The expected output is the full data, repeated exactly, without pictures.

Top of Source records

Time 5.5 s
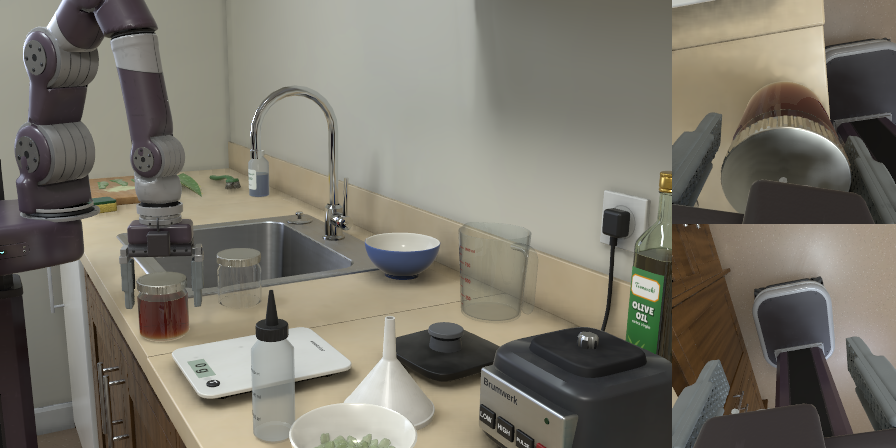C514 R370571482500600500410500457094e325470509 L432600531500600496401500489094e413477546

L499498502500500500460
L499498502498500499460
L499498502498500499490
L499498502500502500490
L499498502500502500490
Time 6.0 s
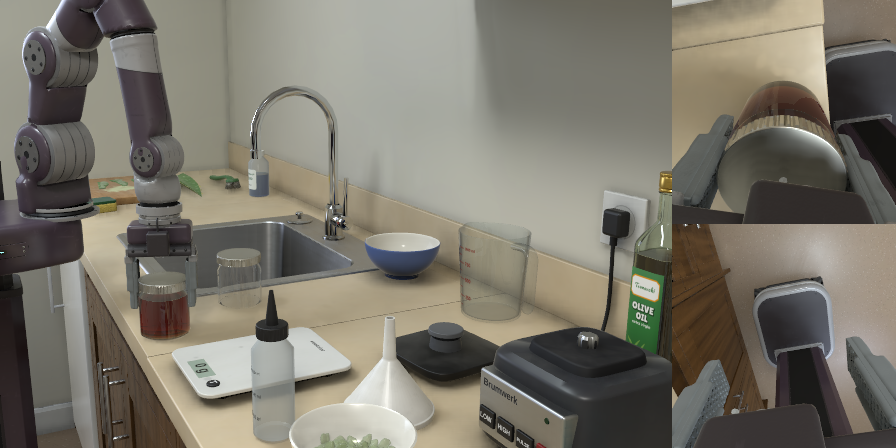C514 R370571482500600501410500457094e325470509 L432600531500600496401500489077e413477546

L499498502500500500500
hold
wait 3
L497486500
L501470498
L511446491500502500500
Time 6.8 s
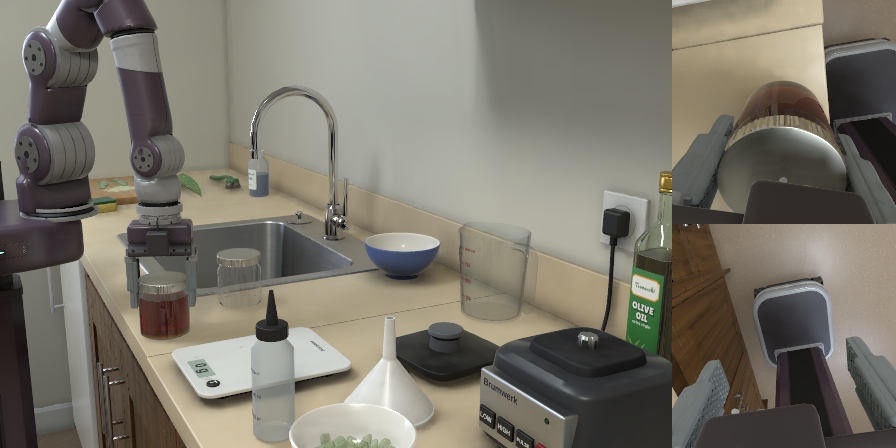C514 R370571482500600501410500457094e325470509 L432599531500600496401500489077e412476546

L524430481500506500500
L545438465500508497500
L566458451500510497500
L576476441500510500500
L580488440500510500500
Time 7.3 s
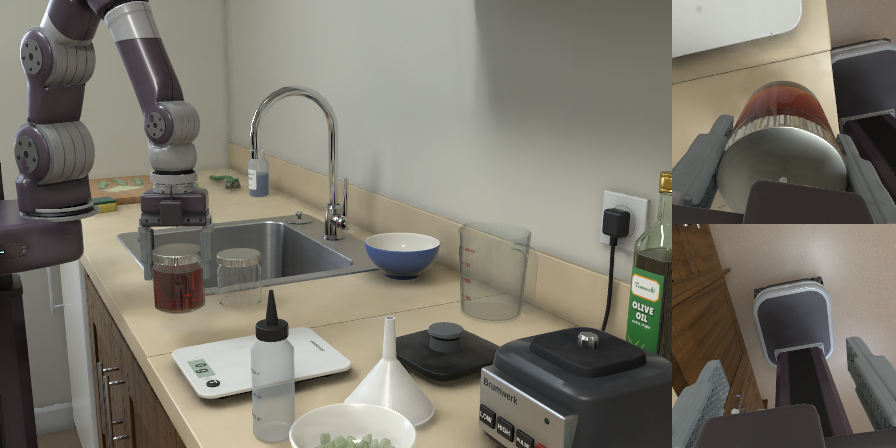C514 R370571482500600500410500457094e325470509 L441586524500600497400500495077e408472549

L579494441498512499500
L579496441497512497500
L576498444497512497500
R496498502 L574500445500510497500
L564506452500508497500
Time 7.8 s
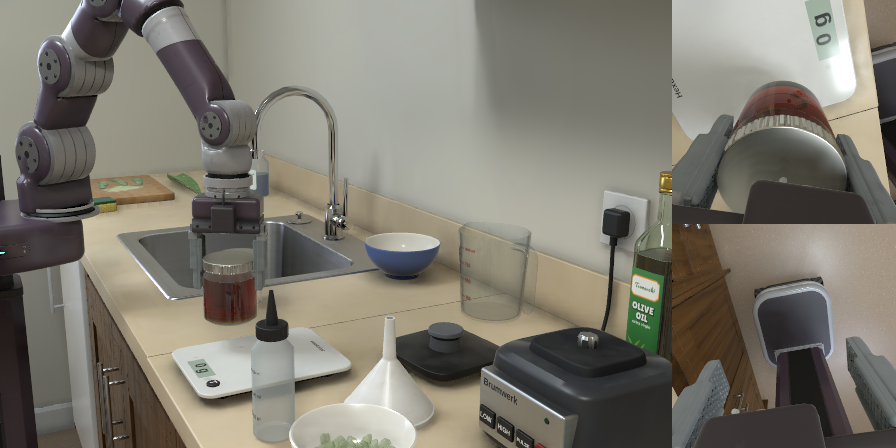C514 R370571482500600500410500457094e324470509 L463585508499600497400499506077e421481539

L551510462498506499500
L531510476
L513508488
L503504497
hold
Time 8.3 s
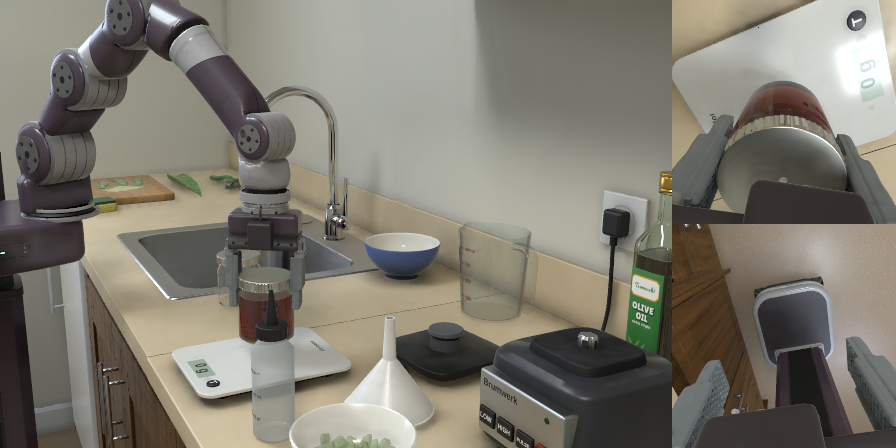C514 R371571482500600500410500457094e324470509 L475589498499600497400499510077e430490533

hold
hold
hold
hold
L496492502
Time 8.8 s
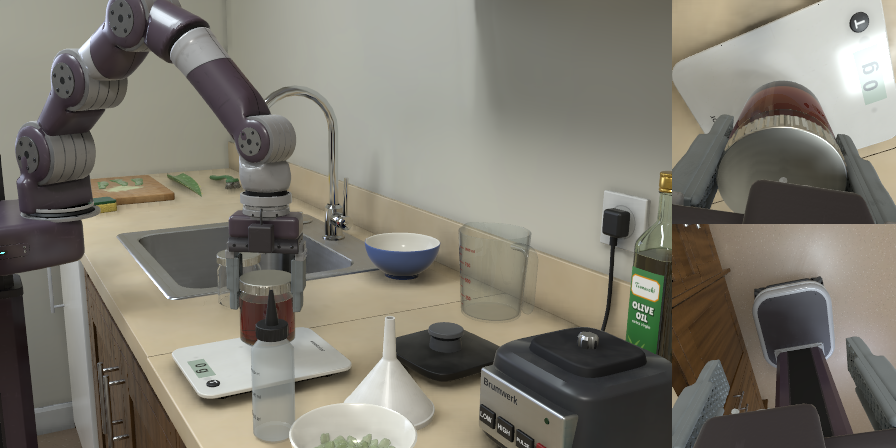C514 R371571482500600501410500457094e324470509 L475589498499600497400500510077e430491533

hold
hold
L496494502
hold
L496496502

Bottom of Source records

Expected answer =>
Time 5.5 s
C514 R370571482500600500410500457094e325470509 L432600531500600496401500489094e413477546

L499498502500500500460
L499498502498500499460
L499498502498500499490
L499498502500502500490
L499498502500502500490
Time 6.0 s
C514 R370571482500600501410500457094e325470509 L432600531500600496401500489077e413477546

L499498502500500500500
hold
wait 3
L497486500
L501470498
L511446491500502500500
Time 6.8 s
C514 R370571482500600501410500457094e325470509 L432599531500600496401500489077e412476546

L524430481500506500500
L545438465500508497500
L566458451500510497500
L576476441500510500500
L580488440500510500500
Time 7.3 s
C514 R370571482500600500410500457094e325470509 L441586524500600497400500495077e408472549

L579494441498512499500
L579496441497512497500
L576498444497512497500
R496498502 L574500445500510497500
L564506452500508497500
Time 7.8 s
C514 R370571482500600500410500457094e324470509 L463585508499600497400499506077e421481539

L551510462498506499500
L531510476
L513508488
L503504497
hold
Time 8.3 s
C514 R371571482500600500410500457094e324470509 L475589498499600497400499510077e430490533

hold
hold
hold
hold
L496492502
Time 8.8 s
C514 R371571482500600501410500457094e324470509 L475589498499600497400500510077e430491533

hold
hold
L496494502
hold
L496496502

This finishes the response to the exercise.